ByT5 Abbreviation Expansion for Early Modern Texts

This model expands abbreviations in early modern Spanish and Latin printed texts — brevigraphs, macrons, tildes, and other typographic shorthand conventions used in 16th–17th century printing. Ideally, it should even be capable of expanding some abbreviations without typographical signals. It is the second stage in a two-model pipeline, following a boundary classifier (mpilhlt/canine-salamanca-boundary-classifier) that identifies nonbreaking line boundaries.

Model description

The model is a fine-tuned ByT5-base, a byte-level sequence-to-sequence Transformer that operates directly on UTF-8 bytes without tokenization. This makes it well suited to historical text where abbreviation markers (macrons, tildes, superscripts) are individual Unicode codepoints that subword tokenizers would split unpredictably.

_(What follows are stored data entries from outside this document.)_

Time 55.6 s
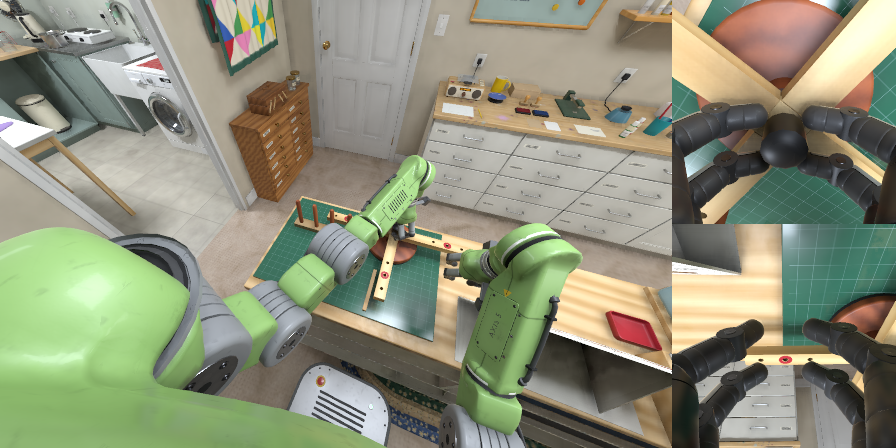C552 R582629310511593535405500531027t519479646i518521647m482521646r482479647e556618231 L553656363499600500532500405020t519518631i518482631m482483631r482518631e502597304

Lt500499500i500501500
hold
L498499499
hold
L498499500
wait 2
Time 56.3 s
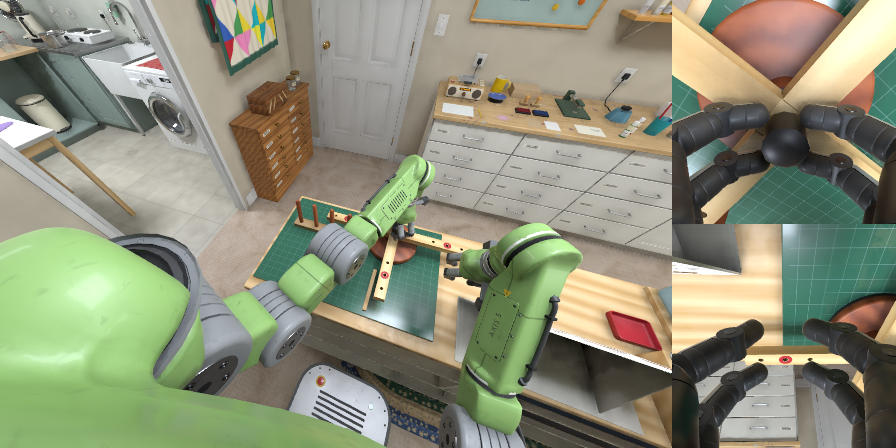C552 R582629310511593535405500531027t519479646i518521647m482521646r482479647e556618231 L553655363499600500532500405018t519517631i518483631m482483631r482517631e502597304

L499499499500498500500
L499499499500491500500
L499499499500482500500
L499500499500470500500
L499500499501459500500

Input: one or more lines of transcribed text, joined with the line separator character ¬ (U+00AC) for nonbreaking boundaries or (U+21B5) for normal line boundaries. Context lines (preceding and following) improve disambiguation.

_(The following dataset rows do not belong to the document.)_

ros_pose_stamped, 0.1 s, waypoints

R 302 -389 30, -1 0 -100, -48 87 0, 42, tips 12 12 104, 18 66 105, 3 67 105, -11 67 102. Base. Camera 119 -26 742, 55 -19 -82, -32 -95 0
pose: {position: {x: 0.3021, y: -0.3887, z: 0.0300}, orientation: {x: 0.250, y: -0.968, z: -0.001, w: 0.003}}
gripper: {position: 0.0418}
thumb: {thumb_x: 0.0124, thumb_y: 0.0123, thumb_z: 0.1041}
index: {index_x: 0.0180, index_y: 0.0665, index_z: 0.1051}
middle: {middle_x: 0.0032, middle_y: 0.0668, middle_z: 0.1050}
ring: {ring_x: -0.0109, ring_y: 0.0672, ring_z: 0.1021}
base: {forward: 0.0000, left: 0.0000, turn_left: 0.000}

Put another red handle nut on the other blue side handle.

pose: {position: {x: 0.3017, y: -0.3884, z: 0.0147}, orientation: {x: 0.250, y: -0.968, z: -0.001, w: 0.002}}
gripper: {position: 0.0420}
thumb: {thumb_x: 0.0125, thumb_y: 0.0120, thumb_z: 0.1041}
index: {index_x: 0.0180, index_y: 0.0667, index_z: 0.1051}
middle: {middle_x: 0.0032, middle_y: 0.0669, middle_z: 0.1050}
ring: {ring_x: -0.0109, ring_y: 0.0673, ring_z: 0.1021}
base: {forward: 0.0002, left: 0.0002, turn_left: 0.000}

Output: the same text with abbreviations expanded. Unchanged characters are copied through verbatim; only abbreviated spans are modified.

Marker dropout training

The training data have abbreviation delimiters indicating beginning and end of abbreviation tokens (⦃⦄). During training, 50% of examples have their abbreviation delimiters randomly stripped. This teaches the model to both expand pre-marked abbreviations (when markers are present) and detect and expand abbreviations from orthographic cues alone (when markers are absent). At inference time, input is always unmarked — the model relies on the distinctive Unicode characters of abbreviation markers (macrons, tildes, brevigraphs) or typical character sequences to identify spans requiring expansion.

Training

The model was trained on approximately 1.5 million multi-line examples constructed from TEI XML transcriptions of early modern legal and theological texts in Latin and Spanish, published as part of the School of Salamanca Digital Collection.

Training data

  • Source: 2.4 million transcribed lines from the Salamanca corpus
  • Examples: ~1.54 million training examples (sliding windows of 3–5 lines)
  • Context: 1 line of context on each side of the central line
  • Abbreviation oversampling: 2× oversampling of examples containing abbreviations
  • Document-level splits: no document appears in more than one split
  • Dataset: https://huggingface.co/datasets/mpilhlt/salamanca-abbr

Training configuration

  • Base model: google/byt5-base (582M parameters)
  • Training hardware: 2× AMD Instinct MI300A (MPCDF Viper HPC)
  • Training duration: approximately 45 hours (6 epochs, early stopping at epoch 6, without final test eval that took another 17 hours)
  • Optimizer: AdamW, learning rate 1e-4 with linear warmup and cosine decay
  • Effective batch size: 128 (batch 32 per GPU × 2 GPUs × 2 gradient accumulation steps)
  • Max input length: 512 bytes
  • Max target length: 384 bytes
  • Precision: bf16
  • Marker dropout: 0.5

Training results

Loss and learning rate over training (early stopping triggered at epoch 6 with patience 3):

Epoch Train Loss Eval Loss Eval Span CER Eval Span Exact Match Eval Full-line CER
1 0.0059 0.0029 0.0312 87.89% 0.0013
2 0.0035 0.0032 0.0404 85.23% 0.0016
3 0.0022 0.0043 0.0404 84.99% 0.0017
4 0.0015 0.0039 0.0348 86.92% 0.0014
5 0.0010 0.0048 0.0340 86.92% 0.0014
6 0.0006 0.0058 0.0369 86.68% 0.0015

Note: span-level eval metrics are measured on unmarked input (abbreviation delimiters stripped), so the model must both detect and expand abbreviations. The eval set was capped at 1,000 examples for efficiency during training.

Test set evaluation

Evaluated on a held-out document-level test set (20,000 examples from documents not seen during training):

Metric Value
Full-line CER 0.00005
Span CER 0.008
Span exact match 95.54%
Spans evaluated 1,459

Interpretation:

  • Full-line CER of 0.00005 means approximately one wrong character per 21,000 characters
  • Span exact match of 95.5% means about 1 in 22 abbreviations has any error (assuming the average length of abbreviations is 7 characters), but most errors are false negatives (abbreviation left unchanged) rather than incorrect expansions
  • The rate of incorrect expansions (false positives) is approximately 1 in 36 abbreviations (same assumption about abbreviation length)

Common error patterns

The most frequent error types in the test set:

  • m/n confusion: the tilde (~) over vowels is genuinely ambiguous between m and n in Latin abbreviation conventions (e.g., ãam vs an)
  • False negatives: the model leaves some abbreviations unexpanded, particularly less frequent forms
  • OCR/transcription artifacts: the model cannot correct upstream transcription errors (e.g., ſ/f confusion: plufquã instead of pluſquã)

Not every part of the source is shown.